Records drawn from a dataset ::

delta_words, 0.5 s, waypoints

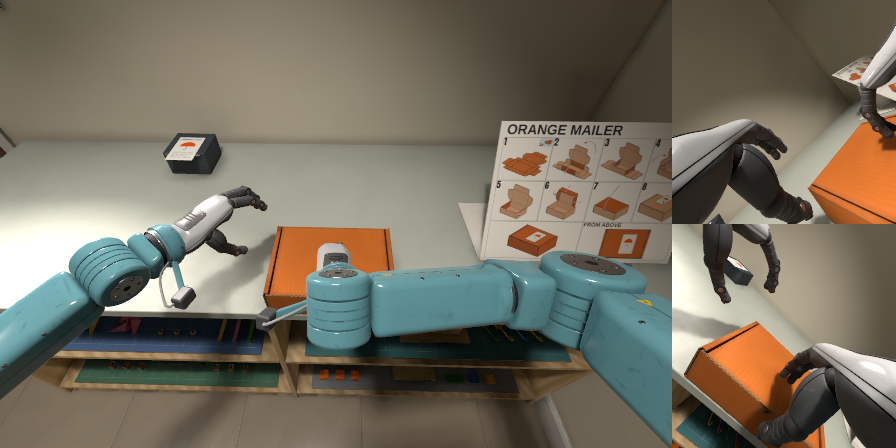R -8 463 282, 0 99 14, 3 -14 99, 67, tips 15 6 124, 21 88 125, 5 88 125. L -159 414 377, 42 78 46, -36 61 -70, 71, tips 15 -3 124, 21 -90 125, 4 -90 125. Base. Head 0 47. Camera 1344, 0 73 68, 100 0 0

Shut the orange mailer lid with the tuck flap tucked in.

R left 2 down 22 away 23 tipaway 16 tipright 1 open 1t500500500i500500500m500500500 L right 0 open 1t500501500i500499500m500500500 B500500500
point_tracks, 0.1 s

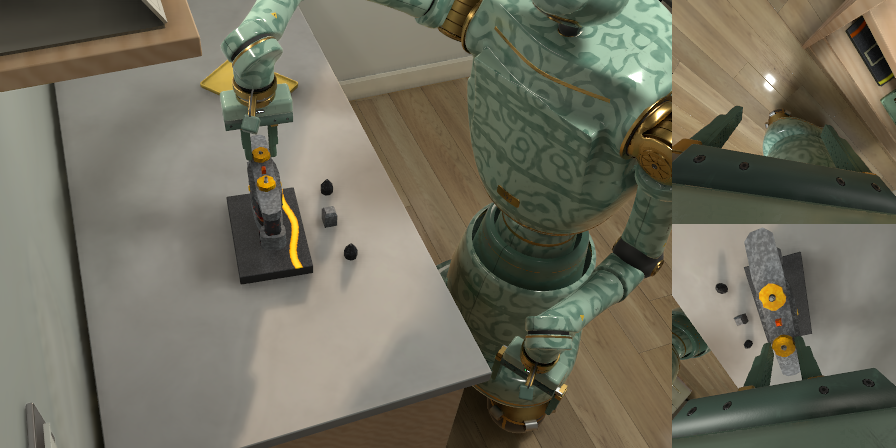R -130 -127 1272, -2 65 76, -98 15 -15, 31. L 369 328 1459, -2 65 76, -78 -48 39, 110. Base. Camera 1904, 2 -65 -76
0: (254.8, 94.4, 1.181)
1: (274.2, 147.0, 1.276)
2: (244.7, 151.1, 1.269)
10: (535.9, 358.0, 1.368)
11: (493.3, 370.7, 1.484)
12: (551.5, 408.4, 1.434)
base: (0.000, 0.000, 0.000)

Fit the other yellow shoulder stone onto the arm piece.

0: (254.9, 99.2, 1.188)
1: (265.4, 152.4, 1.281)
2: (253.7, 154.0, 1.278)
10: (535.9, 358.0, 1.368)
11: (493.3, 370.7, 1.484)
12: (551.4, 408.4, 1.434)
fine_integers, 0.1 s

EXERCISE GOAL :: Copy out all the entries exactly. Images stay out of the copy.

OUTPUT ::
delta_words, 0.5 s, waypoints

R -8 463 282, 0 99 14, 3 -14 99, 67, tips 15 6 124, 21 88 125, 5 88 125. L -159 414 377, 42 78 46, -36 61 -70, 71, tips 15 -3 124, 21 -90 125, 4 -90 125. Base. Head 0 47. Camera 1344, 0 73 68, 100 0 0

Shut the orange mailer lid with the tuck flap tucked in.

R left 2 down 22 away 23 tipaway 16 tipright 1 open 1t500500500i500500500m500500500 L right 0 open 1t500501500i500499500m500500500 B500500500
point_tracks, 0.1 s

R -130 -127 1272, -2 65 76, -98 15 -15, 31. L 369 328 1459, -2 65 76, -78 -48 39, 110. Base. Camera 1904, 2 -65 -76
0: (254.8, 94.4, 1.181)
1: (274.2, 147.0, 1.276)
2: (244.7, 151.1, 1.269)
10: (535.9, 358.0, 1.368)
11: (493.3, 370.7, 1.484)
12: (551.5, 408.4, 1.434)
base: (0.000, 0.000, 0.000)

Fit the other yellow shoulder stone onto the arm piece.

0: (254.9, 99.2, 1.188)
1: (265.4, 152.4, 1.281)
2: (253.7, 154.0, 1.278)
10: (535.9, 358.0, 1.368)
11: (493.3, 370.7, 1.484)
12: (551.4, 408.4, 1.434)
fine_integers, 0.1 s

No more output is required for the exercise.